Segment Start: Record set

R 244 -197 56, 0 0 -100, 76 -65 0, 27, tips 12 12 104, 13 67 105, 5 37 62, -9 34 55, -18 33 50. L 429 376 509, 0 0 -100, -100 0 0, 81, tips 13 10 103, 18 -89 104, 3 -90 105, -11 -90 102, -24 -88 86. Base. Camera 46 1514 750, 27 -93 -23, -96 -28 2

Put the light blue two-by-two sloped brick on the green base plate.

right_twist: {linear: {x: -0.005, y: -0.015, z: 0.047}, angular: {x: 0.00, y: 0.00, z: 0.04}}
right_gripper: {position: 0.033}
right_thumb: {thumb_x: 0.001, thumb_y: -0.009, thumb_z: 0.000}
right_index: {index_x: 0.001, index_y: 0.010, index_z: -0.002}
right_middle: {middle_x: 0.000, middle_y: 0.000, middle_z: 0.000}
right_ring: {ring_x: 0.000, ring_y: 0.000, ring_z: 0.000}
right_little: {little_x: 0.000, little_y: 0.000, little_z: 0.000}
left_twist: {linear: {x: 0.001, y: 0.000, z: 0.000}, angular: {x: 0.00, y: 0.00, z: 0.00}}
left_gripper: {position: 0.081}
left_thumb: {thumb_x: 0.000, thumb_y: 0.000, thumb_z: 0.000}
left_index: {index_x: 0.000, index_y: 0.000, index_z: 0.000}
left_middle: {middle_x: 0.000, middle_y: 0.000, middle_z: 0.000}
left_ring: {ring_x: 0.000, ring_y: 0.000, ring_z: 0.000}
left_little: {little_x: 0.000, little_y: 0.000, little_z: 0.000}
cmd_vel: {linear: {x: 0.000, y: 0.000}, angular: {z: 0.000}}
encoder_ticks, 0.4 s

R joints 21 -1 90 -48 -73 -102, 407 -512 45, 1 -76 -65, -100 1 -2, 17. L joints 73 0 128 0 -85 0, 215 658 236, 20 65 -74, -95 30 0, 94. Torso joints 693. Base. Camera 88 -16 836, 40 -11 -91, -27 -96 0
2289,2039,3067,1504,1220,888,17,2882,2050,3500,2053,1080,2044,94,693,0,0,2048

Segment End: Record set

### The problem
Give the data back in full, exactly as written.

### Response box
R 244 -197 56, 0 0 -100, 76 -65 0, 27, tips 12 12 104, 13 67 105, 5 37 62, -9 34 55, -18 33 50. L 429 376 509, 0 0 -100, -100 0 0, 81, tips 13 10 103, 18 -89 104, 3 -90 105, -11 -90 102, -24 -88 86. Base. Camera 46 1514 750, 27 -93 -23, -96 -28 2

Put the light blue two-by-two sloped brick on the green base plate.

right_twist: {linear: {x: -0.005, y: -0.015, z: 0.047}, angular: {x: 0.00, y: 0.00, z: 0.04}}
right_gripper: {position: 0.033}
right_thumb: {thumb_x: 0.001, thumb_y: -0.009, thumb_z: 0.000}
right_index: {index_x: 0.001, index_y: 0.010, index_z: -0.002}
right_middle: {middle_x: 0.000, middle_y: 0.000, middle_z: 0.000}
right_ring: {ring_x: 0.000, ring_y: 0.000, ring_z: 0.000}
right_little: {little_x: 0.000, little_y: 0.000, little_z: 0.000}
left_twist: {linear: {x: 0.001, y: 0.000, z: 0.000}, angular: {x: 0.00, y: 0.00, z: 0.00}}
left_gripper: {position: 0.081}
left_thumb: {thumb_x: 0.000, thumb_y: 0.000, thumb_z: 0.000}
left_index: {index_x: 0.000, index_y: 0.000, index_z: 0.000}
left_middle: {middle_x: 0.000, middle_y: 0.000, middle_z: 0.000}
left_ring: {ring_x: 0.000, ring_y: 0.000, ring_z: 0.000}
left_little: {little_x: 0.000, little_y: 0.000, little_z: 0.000}
cmd_vel: {linear: {x: 0.000, y: 0.000}, angular: {z: 0.000}}
encoder_ticks, 0.4 s

R joints 21 -1 90 -48 -73 -102, 407 -512 45, 1 -76 -65, -100 1 -2, 17. L joints 73 0 128 0 -85 0, 215 658 236, 20 65 -74, -95 30 0, 94. Torso joints 693. Base. Camera 88 -16 836, 40 -11 -91, -27 -96 0
2289,2039,3067,1504,1220,888,17,2882,2050,3500,2053,1080,2044,94,693,0,0,2048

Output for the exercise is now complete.